In recent months, much has been said about how as a result of the rising correlation between oil and equities (and pretty much all other asset classes), crude has been dragging down stocks, and alternatively unelashing furious short squeezes on even the tiniest pop in the price of oil.

But what about the impact of the strong dollar on the S&P 500?

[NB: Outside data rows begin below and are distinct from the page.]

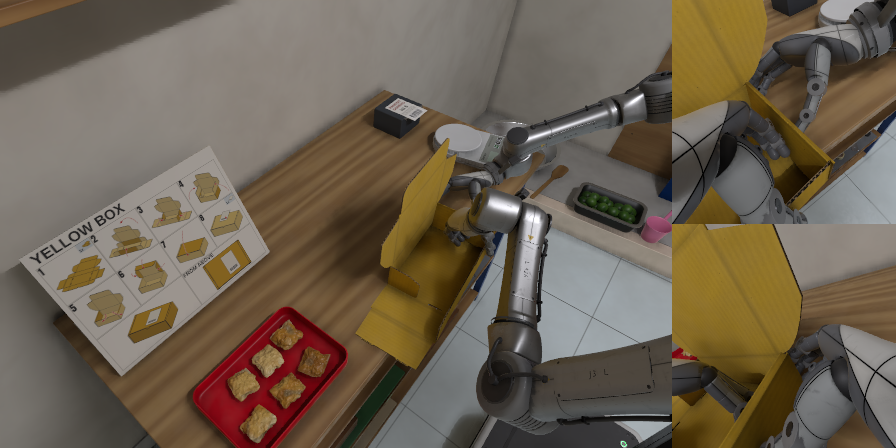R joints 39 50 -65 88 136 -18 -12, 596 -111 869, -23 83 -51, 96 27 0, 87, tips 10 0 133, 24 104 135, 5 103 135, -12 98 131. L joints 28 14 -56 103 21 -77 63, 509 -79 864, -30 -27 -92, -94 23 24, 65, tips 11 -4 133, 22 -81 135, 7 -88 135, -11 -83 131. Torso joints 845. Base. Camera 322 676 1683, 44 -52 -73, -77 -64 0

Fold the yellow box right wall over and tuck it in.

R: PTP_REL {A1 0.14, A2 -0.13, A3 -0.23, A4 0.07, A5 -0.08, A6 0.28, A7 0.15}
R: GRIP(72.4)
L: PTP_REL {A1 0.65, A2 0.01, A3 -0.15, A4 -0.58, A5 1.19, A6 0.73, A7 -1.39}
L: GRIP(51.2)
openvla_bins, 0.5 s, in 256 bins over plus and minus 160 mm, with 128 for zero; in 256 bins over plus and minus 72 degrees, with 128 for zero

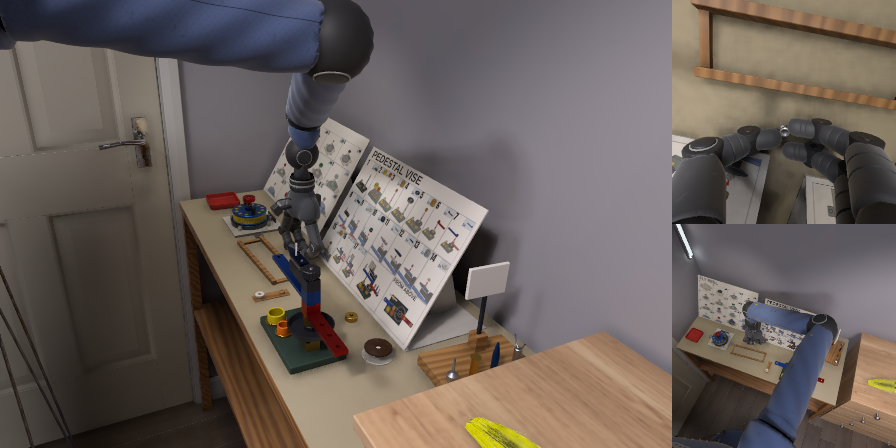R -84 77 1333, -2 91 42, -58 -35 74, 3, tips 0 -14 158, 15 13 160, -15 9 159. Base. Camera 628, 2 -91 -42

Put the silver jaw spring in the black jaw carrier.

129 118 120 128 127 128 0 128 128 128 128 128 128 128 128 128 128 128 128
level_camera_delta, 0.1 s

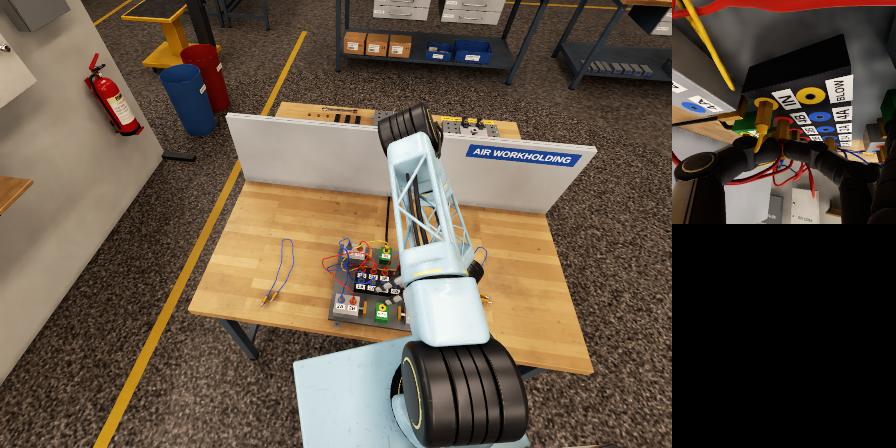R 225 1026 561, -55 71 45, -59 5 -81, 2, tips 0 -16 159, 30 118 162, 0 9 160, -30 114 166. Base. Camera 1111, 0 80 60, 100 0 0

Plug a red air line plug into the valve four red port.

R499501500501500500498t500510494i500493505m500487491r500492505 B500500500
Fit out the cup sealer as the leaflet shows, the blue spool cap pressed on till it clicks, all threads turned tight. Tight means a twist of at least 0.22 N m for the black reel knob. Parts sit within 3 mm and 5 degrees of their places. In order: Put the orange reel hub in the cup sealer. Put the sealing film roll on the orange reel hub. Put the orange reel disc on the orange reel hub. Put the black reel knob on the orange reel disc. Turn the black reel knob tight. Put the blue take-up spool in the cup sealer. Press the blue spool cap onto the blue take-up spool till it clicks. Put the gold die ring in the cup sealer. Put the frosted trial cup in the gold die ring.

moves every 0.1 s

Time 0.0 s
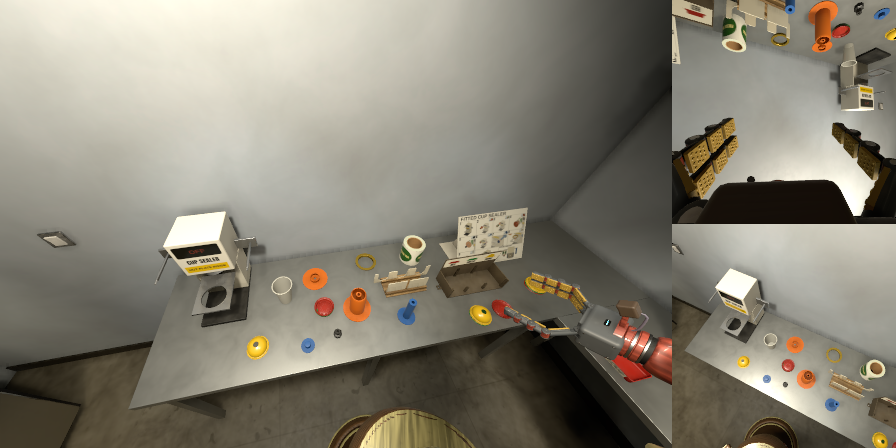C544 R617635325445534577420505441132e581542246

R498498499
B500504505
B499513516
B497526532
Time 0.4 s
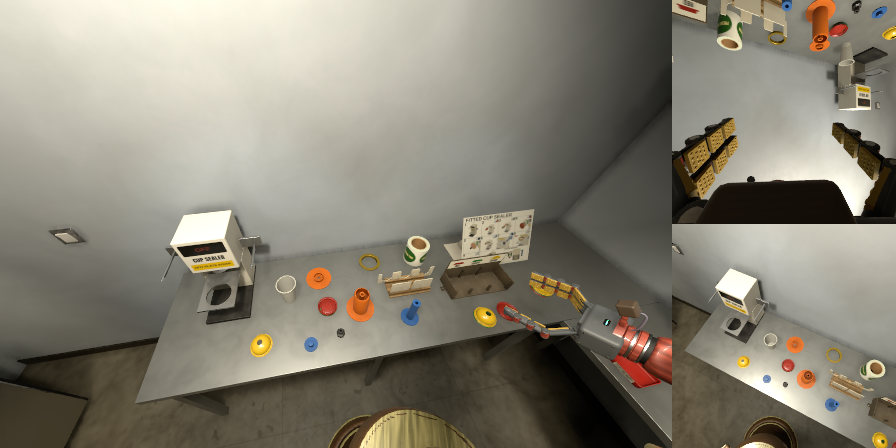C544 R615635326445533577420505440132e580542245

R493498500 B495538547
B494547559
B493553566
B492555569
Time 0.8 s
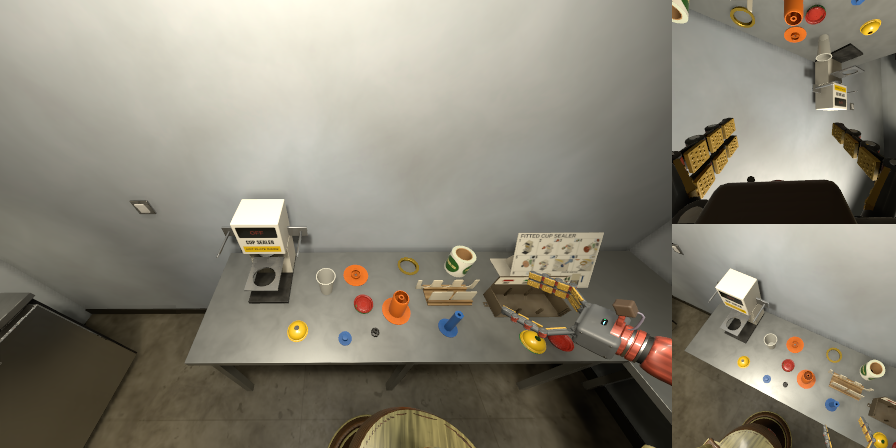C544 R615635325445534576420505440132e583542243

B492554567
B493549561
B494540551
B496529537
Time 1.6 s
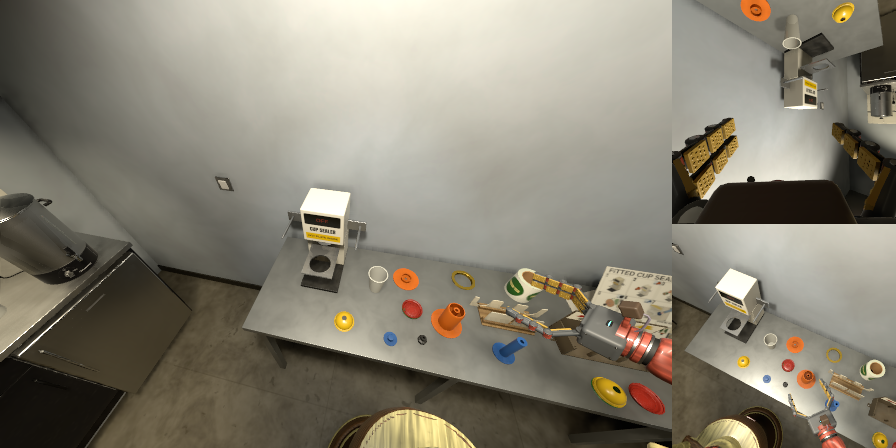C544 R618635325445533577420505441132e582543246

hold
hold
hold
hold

We have some bad news for the bulls, courtesy of JPM’s Kolanovic, who explains how the strong USD is now both a blessing and a curse for equities. But mostly a curse in that the market can’t rally without a stronger dollar… and that it also needs a weaker dollar to rally.

S&P 500 and USD: In our previous report, we explained our view that the market may stop rewarding passive investors (who were winners in recent years). In that light, we are not excited about owning the S&P 500 as core exposure to risky assets. The S&P 500 is capitalization weighted, has high momentum bias, is internet heavy, and is implicitly long USD (when the USD is near historical highs). The current correlation of the S&P 500 to USD is ~30%. One of the reasons behind the positive correlation of the S&P 500 to USD is the high weight in Momentum and Low Volatility stocks in the index, and these stocks’ positive correlation to USD. At the same time, the index has low weight in Value stocks that are negatively correlated to USD (correlation of momentum, value and S&P 500 to USD are shown in Figure 1). When it comes to macro drivers of equities, the S&P 500 may be trapped by USD: it can’t rally to new highs without USD (momentum sectors, FANGs, etc.), and at the same time the strong USD is capping any significant upside due to its negative impact on EPS (via value segments such as multinationals and energy).

 

Summary: the market is now damned if the Fed hikes more, and damned if it doesn’t.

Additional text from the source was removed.